The denotation of whose as an interrogative word is limited to persons, but the relative whose may denote non-persons, as in a book whose cover is missing.

Fused relatives are easily confused with open interrogatives, and even a careful analysis may conclude that, if taken out of context, a particular sentence can have either of two interpretations. An example in The Cambridge Grammar of the English Language illustrating this ambiguity is What she wrote is completely unclear.
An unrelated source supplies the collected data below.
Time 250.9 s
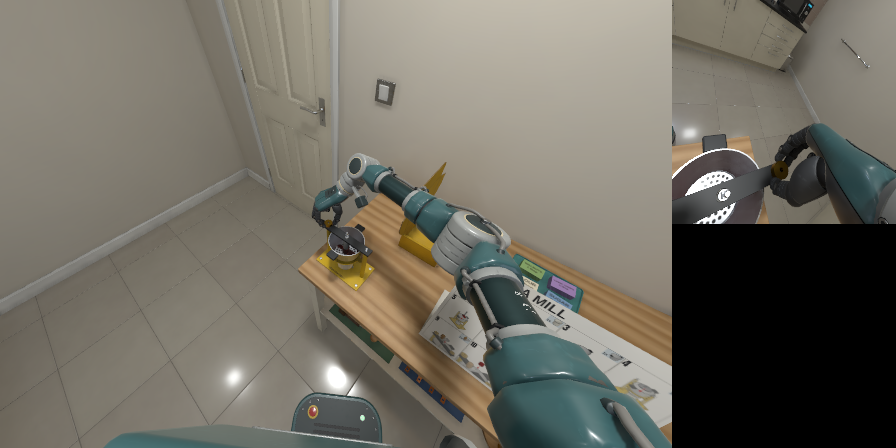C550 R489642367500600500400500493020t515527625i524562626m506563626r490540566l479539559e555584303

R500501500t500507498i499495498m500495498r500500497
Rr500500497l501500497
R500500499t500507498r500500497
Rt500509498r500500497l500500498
If we know what she wrote and are saying that it is hard to understand, then what she wrote is a fused relative; if on the other hand we are saying that the extent of her authorship is unknown, then what she wrote is an open interrogative content clause.

The preposition while also has other, relative-irrelevant uses: While she showered, I slept (time), While the maths exam was tough, the English exam was easy (contrast), While you're free to complain, doing so won't get you anywhere (concession).
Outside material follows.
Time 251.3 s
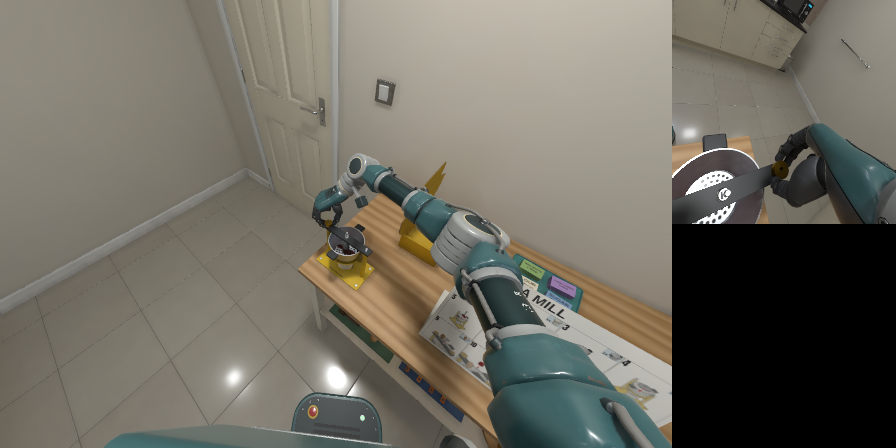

As a relative word, the subordinator that has only the unstressed pronunciation //ðət//. It is also used more generally with subordinate clauses (I know that he's lying) and is usually unstressed, but in some contexts necessarily stressed //ˈðæt// (That he's lying is obvious). The stressed that that has the plural form those (I'll take that) is a determiner. (Note: Both Huddleston et al and Aarts use the term determinative for the word category that we call "determiner".)

The use in fused relatives of the -ever form should not be confused with its other, non-relative uses:

- Interrogative words modified by ever, as in What ever possessed you to do that? (Note: Although ever is conventionally separated by a space, "actual usage" often attaches it.)
- NPI whatever, which can be a postnominal intensifier – as can whatsoever, which in this use is not archaic (I was left with no money whatever/whatsoever).
- However as an adverb of comparison.
- "Free choice -ever", an interrogative word in an "exhaustive conditional" construction (one whose protasis encompasses all possibilities), such as Wherever he went, Bhutan thrilled him.
- ^{%}Whereabout seems only to be used as a noun, perhaps as a singular form of whereabouts (meaning "place") understood as a plural.
- Whereas has a meaning close to that of although.
- Wherefore is an (archaic) interrogative word (meaning "why").
- Some of the where+preposition relative words listed above may also appear as more or less archaic interrogative words.